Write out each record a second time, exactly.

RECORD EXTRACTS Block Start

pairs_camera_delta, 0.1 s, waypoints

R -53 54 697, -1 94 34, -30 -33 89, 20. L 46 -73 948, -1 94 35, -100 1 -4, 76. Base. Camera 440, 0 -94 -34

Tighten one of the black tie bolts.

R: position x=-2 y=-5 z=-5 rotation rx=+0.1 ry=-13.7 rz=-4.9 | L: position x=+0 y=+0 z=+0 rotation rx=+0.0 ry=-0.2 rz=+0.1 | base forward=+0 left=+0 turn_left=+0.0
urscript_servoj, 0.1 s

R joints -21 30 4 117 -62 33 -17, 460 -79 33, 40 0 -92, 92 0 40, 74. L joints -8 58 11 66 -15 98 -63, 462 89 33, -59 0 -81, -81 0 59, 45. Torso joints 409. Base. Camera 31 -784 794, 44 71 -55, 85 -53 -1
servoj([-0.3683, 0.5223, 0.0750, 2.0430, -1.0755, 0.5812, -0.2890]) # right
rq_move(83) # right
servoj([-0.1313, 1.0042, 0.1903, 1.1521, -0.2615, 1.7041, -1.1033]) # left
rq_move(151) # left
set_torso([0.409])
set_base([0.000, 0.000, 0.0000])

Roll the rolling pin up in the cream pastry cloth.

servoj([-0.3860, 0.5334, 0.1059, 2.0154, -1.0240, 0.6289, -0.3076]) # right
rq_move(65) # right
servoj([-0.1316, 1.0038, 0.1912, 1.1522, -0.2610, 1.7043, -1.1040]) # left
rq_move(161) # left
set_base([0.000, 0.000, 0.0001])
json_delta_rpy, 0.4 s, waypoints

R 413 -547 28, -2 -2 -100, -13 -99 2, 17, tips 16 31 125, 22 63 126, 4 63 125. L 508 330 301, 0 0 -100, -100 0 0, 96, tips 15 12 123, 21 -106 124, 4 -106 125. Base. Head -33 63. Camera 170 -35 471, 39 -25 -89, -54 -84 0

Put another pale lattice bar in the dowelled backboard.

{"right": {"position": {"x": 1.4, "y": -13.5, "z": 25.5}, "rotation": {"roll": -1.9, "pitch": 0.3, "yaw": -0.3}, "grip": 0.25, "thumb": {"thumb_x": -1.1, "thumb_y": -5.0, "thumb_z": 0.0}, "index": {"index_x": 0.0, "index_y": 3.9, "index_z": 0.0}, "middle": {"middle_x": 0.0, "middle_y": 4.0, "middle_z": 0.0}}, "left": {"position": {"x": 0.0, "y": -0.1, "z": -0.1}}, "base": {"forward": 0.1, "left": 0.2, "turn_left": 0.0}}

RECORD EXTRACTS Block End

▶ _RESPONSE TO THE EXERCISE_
pairs_camera_delta, 0.1 s, waypoints

R -53 54 697, -1 94 34, -30 -33 89, 20. L 46 -73 948, -1 94 35, -100 1 -4, 76. Base. Camera 440, 0 -94 -34

Tighten one of the black tie bolts.

R: position x=-2 y=-5 z=-5 rotation rx=+0.1 ry=-13.7 rz=-4.9 | L: position x=+0 y=+0 z=+0 rotation rx=+0.0 ry=-0.2 rz=+0.1 | base forward=+0 left=+0 turn_left=+0.0
urscript_servoj, 0.1 s

R joints -21 30 4 117 -62 33 -17, 460 -79 33, 40 0 -92, 92 0 40, 74. L joints -8 58 11 66 -15 98 -63, 462 89 33, -59 0 -81, -81 0 59, 45. Torso joints 409. Base. Camera 31 -784 794, 44 71 -55, 85 -53 -1
servoj([-0.3683, 0.5223, 0.0750, 2.0430, -1.0755, 0.5812, -0.2890]) # right
rq_move(83) # right
servoj([-0.1313, 1.0042, 0.1903, 1.1521, -0.2615, 1.7041, -1.1033]) # left
rq_move(151) # left
set_torso([0.409])
set_base([0.000, 0.000, 0.0000])

Roll the rolling pin up in the cream pastry cloth.

servoj([-0.3860, 0.5334, 0.1059, 2.0154, -1.0240, 0.6289, -0.3076]) # right
rq_move(65) # right
servoj([-0.1316, 1.0038, 0.1912, 1.1522, -0.2610, 1.7043, -1.1040]) # left
rq_move(161) # left
set_base([0.000, 0.000, 0.0001])
json_delta_rpy, 0.4 s, waypoints

R 413 -547 28, -2 -2 -100, -13 -99 2, 17, tips 16 31 125, 22 63 126, 4 63 125. L 508 330 301, 0 0 -100, -100 0 0, 96, tips 15 12 123, 21 -106 124, 4 -106 125. Base. Head -33 63. Camera 170 -35 471, 39 -25 -89, -54 -84 0

Put another pale lattice bar in the dowelled backboard.

{"right": {"position": {"x": 1.4, "y": -13.5, "z": 25.5}, "rotation": {"roll": -1.9, "pitch": 0.3, "yaw": -0.3}, "grip": 0.25, "thumb": {"thumb_x": -1.1, "thumb_y": -5.0, "thumb_z": 0.0}, "index": {"index_x": 0.0, "index_y": 3.9, "index_z": 0.0}, "middle": {"middle_x": 0.0, "middle_y": 4.0, "middle_z": 0.0}}, "left": {"position": {"x": 0.0, "y": -0.1, "z": -0.1}}, "base": {"forward": 0.1, "left": 0.2, "turn_left": 0.0}}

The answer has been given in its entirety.